Comment Ad Reinhardt nous a appris à regarder l’art moderne
Que signifie être puriste ? Est-ce comme avoir l'esprit fermé ? Ou la quête de la pureté est-elle intrinsèquement noble, comme la poursuite de la perfection ? Pour l'artiste abstrait américain Ad Reinhardt, la pureté était essentielle aux beaux-arts. Dans son essai de 1953, « Douze règles pour une nouvelle académie », Reinhardt a défini les beaux-arts comme « l'art vidé et purifié de tout autre que l'art. significations. » Il a poursuivi en expliquant que « Plus une peinture a d’usages, de relations et d’« ajouts », moins elle est pure. Plus il y a de choses à l’intérieur, plus l’œuvre d’art est occupée, pire elle est. "Plus c'est moins". Cela peut ressembler à une déclaration étrange de la part d'un peintre associé aux expressionnistes abstraits, des artistes qui mettent définitivement plus sur leurs toiles, pas moins. Mais bien que Reinhardt ait commencé sa carrière en peignant des toiles expressives et dynamiques, sa quête de pureté a radicalement modifié son approche au fil du temps. Il a tellement réduit le contenu de ses peintures au cours de sa carrière que dans les dernières années de sa vie, il a peint uniquement avec la couleur noire. À sa mort en 1967, il était si confiant dans la pureté de ses efforts qu'il proclama qu'il avait peint les derniers tableaux dont on avait jamais besoin.
L'art rendu raffiné
La quête de pureté pourrait sembler mieux adaptée à un monastère qu’à un atelier d’art. Mais Ad Reinhardt était autant un philosophe qu’un artiste. Et l’un de ses meilleurs amis était en fait moine dans un monastère. Reinhardt échangeait régulièrement des lettres avec lui, échangeant de manière fantaisiste des points de vue sur la nature de la vie et de l'art. Durant ses études supérieures, Reinhardt a étudié l'histoire de l'art, un sujet qu'il connaissait peut-être mieux que tout autre artiste de sa génération. Peut-être que son intérêt pour la découverte de la manifestation ultime de la pureté dans l’art était autant lié à sa curiosité intellectuelle et spirituelle qu’à son désir de définir sa propre pertinence dans le continuum de l’histoire de l’art.

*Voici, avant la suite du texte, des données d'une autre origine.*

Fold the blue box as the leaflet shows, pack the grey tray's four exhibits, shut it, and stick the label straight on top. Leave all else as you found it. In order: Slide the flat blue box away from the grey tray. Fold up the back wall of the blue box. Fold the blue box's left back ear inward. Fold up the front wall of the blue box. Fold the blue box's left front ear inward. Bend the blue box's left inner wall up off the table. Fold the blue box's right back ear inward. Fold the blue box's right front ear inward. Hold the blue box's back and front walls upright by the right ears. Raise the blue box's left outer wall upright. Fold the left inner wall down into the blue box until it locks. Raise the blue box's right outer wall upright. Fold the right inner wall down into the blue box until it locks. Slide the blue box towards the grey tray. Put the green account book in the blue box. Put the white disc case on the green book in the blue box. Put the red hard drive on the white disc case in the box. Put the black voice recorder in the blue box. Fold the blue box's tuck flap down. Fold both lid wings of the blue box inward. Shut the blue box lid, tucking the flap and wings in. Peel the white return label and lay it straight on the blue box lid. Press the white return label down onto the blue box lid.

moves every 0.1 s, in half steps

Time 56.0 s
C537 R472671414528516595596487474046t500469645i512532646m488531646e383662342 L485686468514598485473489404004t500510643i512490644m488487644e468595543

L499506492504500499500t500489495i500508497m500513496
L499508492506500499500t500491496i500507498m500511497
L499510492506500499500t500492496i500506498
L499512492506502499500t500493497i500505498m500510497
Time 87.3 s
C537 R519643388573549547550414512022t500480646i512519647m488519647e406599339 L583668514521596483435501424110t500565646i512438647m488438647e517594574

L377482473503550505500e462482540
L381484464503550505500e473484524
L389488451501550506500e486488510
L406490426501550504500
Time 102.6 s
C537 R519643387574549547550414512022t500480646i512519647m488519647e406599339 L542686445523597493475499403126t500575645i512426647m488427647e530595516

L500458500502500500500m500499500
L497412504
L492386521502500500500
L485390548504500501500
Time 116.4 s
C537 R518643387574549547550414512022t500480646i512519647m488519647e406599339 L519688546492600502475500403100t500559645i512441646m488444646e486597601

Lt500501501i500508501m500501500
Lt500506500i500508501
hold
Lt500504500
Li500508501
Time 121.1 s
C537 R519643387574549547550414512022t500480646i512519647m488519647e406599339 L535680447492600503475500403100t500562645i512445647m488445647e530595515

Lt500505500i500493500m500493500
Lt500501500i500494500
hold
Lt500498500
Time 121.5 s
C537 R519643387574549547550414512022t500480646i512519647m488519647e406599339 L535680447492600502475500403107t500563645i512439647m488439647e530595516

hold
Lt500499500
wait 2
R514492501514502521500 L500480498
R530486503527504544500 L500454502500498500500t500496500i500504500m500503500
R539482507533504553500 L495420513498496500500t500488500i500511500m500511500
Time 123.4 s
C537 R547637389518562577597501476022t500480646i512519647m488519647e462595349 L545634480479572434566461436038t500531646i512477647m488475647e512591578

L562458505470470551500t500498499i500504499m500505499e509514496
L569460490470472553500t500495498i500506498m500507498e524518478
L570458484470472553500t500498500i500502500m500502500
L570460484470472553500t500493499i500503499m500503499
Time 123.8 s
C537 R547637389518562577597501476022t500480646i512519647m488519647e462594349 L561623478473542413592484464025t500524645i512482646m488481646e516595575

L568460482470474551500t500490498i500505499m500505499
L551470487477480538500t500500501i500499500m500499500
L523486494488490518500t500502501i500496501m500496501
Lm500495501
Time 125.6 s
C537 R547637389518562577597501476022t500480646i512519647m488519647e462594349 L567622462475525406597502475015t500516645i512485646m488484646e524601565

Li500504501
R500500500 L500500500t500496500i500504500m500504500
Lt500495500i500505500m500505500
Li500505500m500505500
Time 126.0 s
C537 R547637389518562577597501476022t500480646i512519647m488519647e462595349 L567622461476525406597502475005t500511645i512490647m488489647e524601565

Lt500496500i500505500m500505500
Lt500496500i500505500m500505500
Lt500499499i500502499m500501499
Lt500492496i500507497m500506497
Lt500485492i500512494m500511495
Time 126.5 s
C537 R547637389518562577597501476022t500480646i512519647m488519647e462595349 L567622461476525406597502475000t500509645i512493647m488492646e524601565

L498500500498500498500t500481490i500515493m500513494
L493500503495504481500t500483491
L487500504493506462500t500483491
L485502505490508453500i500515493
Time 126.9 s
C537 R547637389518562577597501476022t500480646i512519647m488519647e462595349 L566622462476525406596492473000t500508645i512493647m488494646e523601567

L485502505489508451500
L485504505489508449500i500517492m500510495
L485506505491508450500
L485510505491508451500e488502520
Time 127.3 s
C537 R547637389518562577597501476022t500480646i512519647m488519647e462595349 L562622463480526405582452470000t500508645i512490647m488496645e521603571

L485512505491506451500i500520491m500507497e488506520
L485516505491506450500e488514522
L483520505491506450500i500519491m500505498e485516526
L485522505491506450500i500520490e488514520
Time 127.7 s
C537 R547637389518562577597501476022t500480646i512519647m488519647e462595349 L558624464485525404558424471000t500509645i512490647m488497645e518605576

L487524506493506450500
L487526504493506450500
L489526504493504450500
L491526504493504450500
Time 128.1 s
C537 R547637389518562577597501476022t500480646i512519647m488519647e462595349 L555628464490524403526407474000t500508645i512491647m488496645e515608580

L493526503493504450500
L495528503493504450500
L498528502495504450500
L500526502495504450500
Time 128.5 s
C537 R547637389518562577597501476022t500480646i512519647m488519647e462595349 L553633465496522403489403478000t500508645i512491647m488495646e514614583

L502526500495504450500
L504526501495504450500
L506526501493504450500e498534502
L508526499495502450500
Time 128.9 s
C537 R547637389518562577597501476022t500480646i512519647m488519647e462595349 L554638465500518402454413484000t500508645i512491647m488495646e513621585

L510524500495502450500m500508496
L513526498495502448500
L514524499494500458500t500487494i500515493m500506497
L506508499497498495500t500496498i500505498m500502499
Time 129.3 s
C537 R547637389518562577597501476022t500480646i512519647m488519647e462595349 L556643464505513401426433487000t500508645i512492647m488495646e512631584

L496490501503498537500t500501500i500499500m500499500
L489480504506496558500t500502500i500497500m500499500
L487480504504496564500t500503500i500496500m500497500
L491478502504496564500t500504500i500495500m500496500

Lorsqu'il a commencé à exposer ses peintures à New York dans les années 1940, celles-ci étaient en accord avec le style dominant émergent de l'époque, l'Expressionnisme Abstrait. Elles étaient picturales, gestuelles, pleines de couleurs vives et vivantes avec des marques abstraites. Moins d'une décennie plus tard, il a passionnément renié toutes ces choses, publiant un manifeste dogmatique, presque comiquement spécifique, souvent contradictoire, décrivant la méthode précise de création de peintures pures et modernes : des peintures qui, soit dit en passant, n'étaient rien comme ses propres œuvres précoces. Si cela semble paradoxal, il est utile de se rappeler les propres mots célèbres de Reinhardt : « L'art est trop sérieux pour être pris au sérieux. »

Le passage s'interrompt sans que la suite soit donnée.